MarzAA will be self-administered under the skin at 60 micrograms per kilogram for up to three doses per bleed episode.

The study’s main goal is to assess the proportion of effectively controlled bleeds at 24 hours after initial dosing. Secondary goals include assessing the time it takes for a bleeding episode to stop after a dose of MarzAA, the proportion of effectively controlled bleeds at certain fixed time-points and of treated bleeds that remain controlled at 48 hours post-dosing, and rescue therapy use.

Pain severity, the presence of antibodies against MarzAA, the time taken to self-administer treatment, and overall satisfaction will also be assessed.

Catalyst anticipates the submission of its first report to the Data and Safety Monitoring Board overseeing the trial in 2021 and the final report by mid-2022.

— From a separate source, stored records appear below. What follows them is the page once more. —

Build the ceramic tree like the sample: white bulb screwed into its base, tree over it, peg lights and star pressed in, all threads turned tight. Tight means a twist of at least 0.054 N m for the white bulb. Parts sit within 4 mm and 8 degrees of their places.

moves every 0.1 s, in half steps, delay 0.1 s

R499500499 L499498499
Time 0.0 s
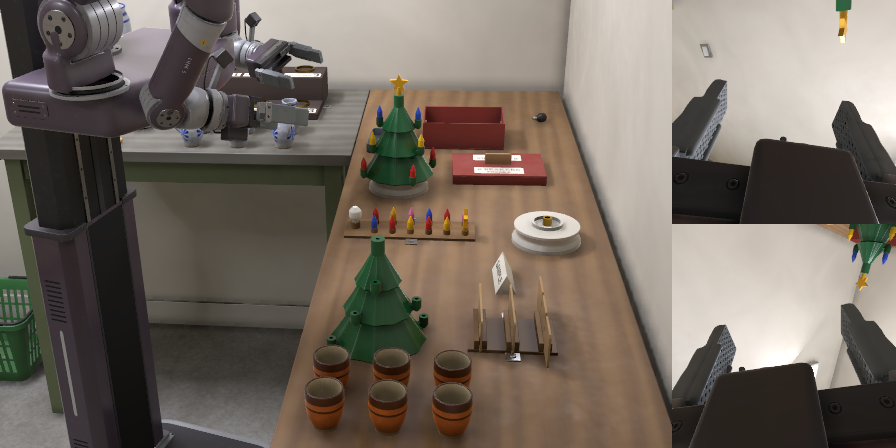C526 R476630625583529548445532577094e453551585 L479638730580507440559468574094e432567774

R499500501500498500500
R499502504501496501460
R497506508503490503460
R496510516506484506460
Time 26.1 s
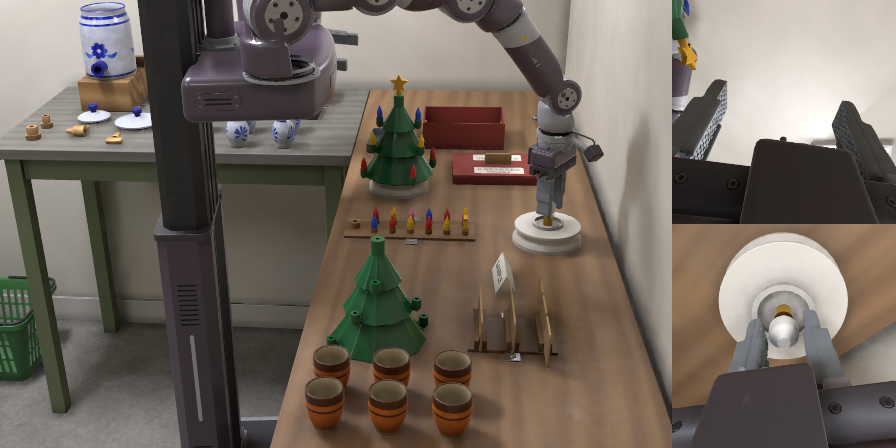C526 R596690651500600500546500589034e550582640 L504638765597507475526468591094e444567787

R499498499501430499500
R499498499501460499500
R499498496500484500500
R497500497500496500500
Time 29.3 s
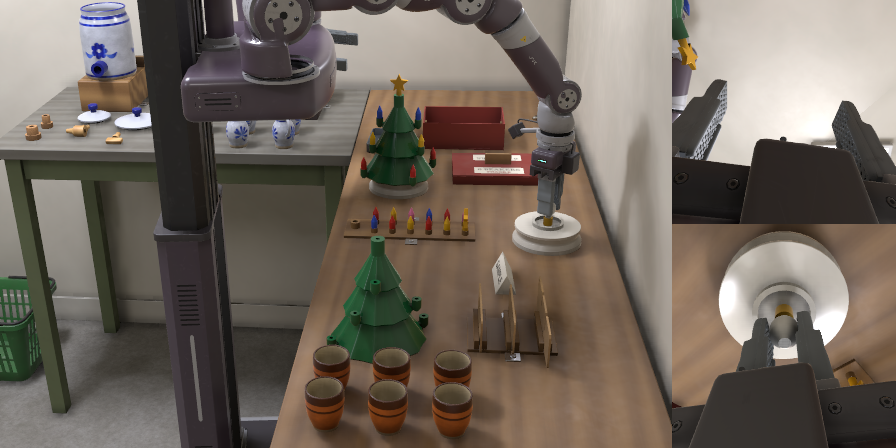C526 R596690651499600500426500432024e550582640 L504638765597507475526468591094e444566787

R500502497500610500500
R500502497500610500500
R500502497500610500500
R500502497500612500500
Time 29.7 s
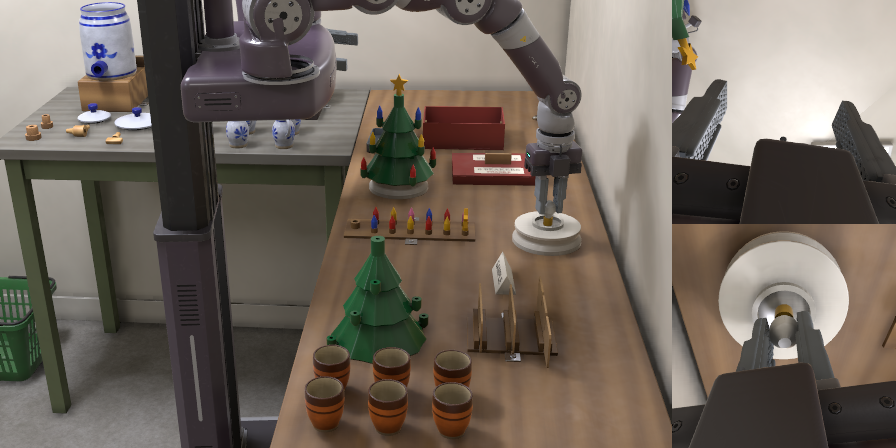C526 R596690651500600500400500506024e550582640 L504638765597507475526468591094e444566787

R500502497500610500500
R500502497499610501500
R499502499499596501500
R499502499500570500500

The company also launched a Phase 1/2 trial called MAA-202 (NCT04548791) to evaluate the safety, pharmacokinetics, pharmacodynamics, and effectiveness of MarzAA at treating episodic bleeds in up to 24 teenagers and adults with inherited bleeding disorders. These include FVII deficiency, Glanzmann thrombasthenia, and hemophilia A with inhibitors. Pharmacokinetics refers to the therapy’s movement into, through, and out of the body, while pharmacodynamics studies its effects on the body.

Participants are currently being recruited at the Children’s Hospital of Michigan, in the U.S., and in Bengaluru and Pune, India, with sites in other U.S. states and other countries anticipated to open soon.

Crimson-1 and MAA-202 are expected to conclude by March 2022.

“We look forward to providing further updates on the [Crimson-1] study, the associated Phase 1/2 study (MAA-202) in other rare bleeding disorders, and in our growing complement pipeline later this year,” Usman said.

The U.S. Food and Drug Administration has granted the therapy fast-track designation, which provides Catalyst access to more frequent communication with the agency during MarzAA’s development. Additionally, if other criteria are met, the therapy may be eligible for accelerated approval and/or priority review.